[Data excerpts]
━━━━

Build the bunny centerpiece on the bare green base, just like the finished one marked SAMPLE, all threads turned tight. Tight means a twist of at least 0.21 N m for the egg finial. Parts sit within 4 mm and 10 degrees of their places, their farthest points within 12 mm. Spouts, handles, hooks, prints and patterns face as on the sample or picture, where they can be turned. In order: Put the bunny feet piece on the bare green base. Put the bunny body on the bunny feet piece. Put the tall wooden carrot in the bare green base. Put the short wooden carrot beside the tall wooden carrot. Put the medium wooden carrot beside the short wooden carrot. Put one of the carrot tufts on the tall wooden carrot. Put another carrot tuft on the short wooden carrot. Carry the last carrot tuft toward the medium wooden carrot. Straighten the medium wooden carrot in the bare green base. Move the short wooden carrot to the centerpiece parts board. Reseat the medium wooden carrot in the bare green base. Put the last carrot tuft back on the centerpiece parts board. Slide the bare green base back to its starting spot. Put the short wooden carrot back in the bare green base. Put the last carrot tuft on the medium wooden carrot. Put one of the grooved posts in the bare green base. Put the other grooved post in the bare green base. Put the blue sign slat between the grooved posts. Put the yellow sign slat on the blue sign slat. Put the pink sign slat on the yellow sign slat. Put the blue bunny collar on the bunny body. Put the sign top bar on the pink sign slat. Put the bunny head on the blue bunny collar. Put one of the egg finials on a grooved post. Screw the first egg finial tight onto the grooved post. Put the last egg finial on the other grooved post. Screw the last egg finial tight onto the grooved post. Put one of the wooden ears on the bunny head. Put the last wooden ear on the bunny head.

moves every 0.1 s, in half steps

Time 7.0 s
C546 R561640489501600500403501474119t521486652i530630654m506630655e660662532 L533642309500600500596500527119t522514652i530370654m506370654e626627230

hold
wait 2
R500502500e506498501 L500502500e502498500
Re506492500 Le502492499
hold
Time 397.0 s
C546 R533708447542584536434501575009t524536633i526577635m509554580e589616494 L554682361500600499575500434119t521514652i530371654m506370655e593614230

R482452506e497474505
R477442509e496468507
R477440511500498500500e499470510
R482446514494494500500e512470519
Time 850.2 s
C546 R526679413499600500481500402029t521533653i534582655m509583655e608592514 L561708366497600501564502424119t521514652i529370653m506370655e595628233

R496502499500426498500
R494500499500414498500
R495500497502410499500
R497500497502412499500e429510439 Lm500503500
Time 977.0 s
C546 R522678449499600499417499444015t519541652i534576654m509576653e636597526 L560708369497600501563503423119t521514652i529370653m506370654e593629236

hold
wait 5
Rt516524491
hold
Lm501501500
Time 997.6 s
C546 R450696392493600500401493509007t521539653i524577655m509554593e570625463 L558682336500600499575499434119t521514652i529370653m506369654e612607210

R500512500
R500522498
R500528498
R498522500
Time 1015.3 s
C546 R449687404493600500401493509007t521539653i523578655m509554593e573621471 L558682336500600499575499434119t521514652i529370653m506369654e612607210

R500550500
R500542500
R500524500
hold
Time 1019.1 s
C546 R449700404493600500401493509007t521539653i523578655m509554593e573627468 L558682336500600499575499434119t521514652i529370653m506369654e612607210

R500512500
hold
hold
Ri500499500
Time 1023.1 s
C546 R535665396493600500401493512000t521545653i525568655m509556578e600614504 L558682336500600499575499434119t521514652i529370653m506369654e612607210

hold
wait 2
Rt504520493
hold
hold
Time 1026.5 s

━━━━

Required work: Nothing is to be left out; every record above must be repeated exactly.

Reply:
Build the bunny centerpiece on the bare green base, just like the finished one marked SAMPLE, all threads turned tight. Tight means a twist of at least 0.21 N m for the egg finial. Parts sit within 4 mm and 10 degrees of their places, their farthest points within 12 mm. Spouts, handles, hooks, prints and patterns face as on the sample or picture, where they can be turned. In order: Put the bunny feet piece on the bare green base. Put the bunny body on the bunny feet piece. Put the tall wooden carrot in the bare green base. Put the short wooden carrot beside the tall wooden carrot. Put the medium wooden carrot beside the short wooden carrot. Put one of the carrot tufts on the tall wooden carrot. Put another carrot tuft on the short wooden carrot. Carry the last carrot tuft toward the medium wooden carrot. Straighten the medium wooden carrot in the bare green base. Move the short wooden carrot to the centerpiece parts board. Reseat the medium wooden carrot in the bare green base. Put the last carrot tuft back on the centerpiece parts board. Slide the bare green base back to its starting spot. Put the short wooden carrot back in the bare green base. Put the last carrot tuft on the medium wooden carrot. Put one of the grooved posts in the bare green base. Put the other grooved post in the bare green base. Put the blue sign slat between the grooved posts. Put the yellow sign slat on the blue sign slat. Put the pink sign slat on the yellow sign slat. Put the blue bunny collar on the bunny body. Put the sign top bar on the pink sign slat. Put the bunny head on the blue bunny collar. Put one of the egg finials on a grooved post. Screw the first egg finial tight onto the grooved post. Put the last egg finial on the other grooved post. Screw the last egg finial tight onto the grooved post. Put one of the wooden ears on the bunny head. Put the last wooden ear on the bunny head.

moves every 0.1 s, in half steps

Time 7.0 s
C546 R561640489501600500403501474119t521486652i530630654m506630655e660662532 L533642309500600500596500527119t522514652i530370654m506370654e626627230

hold
wait 2
R500502500e506498501 L500502500e502498500
Re506492500 Le502492499
hold
Time 397.0 s
C546 R533708447542584536434501575009t524536633i526577635m509554580e589616494 L554682361500600499575500434119t521514652i530371654m506370655e593614230

R482452506e497474505
R477442509e496468507
R477440511500498500500e499470510
R482446514494494500500e512470519
Time 850.2 s
C546 R526679413499600500481500402029t521533653i534582655m509583655e608592514 L561708366497600501564502424119t521514652i529370653m506370655e595628233

R496502499500426498500
R494500499500414498500
R495500497502410499500
R497500497502412499500e429510439 Lm500503500
Time 977.0 s
C546 R522678449499600499417499444015t519541652i534576654m509576653e636597526 L560708369497600501563503423119t521514652i529370653m506370654e593629236

hold
wait 5
Rt516524491
hold
Lm501501500
Time 997.6 s
C546 R450696392493600500401493509007t521539653i524577655m509554593e570625463 L558682336500600499575499434119t521514652i529370653m506369654e612607210

R500512500
R500522498
R500528498
R498522500
Time 1015.3 s
C546 R449687404493600500401493509007t521539653i523578655m509554593e573621471 L558682336500600499575499434119t521514652i529370653m506369654e612607210

R500550500
R500542500
R500524500
hold
Time 1019.1 s
C546 R449700404493600500401493509007t521539653i523578655m509554593e573627468 L558682336500600499575499434119t521514652i529370653m506369654e612607210

R500512500
hold
hold
Ri500499500
Time 1023.1 s
C546 R535665396493600500401493512000t521545653i525568655m509556578e600614504 L558682336500600499575499434119t521514652i529370653m506369654e612607210

hold
wait 2
Rt504520493
hold
hold
Time 1026.5 s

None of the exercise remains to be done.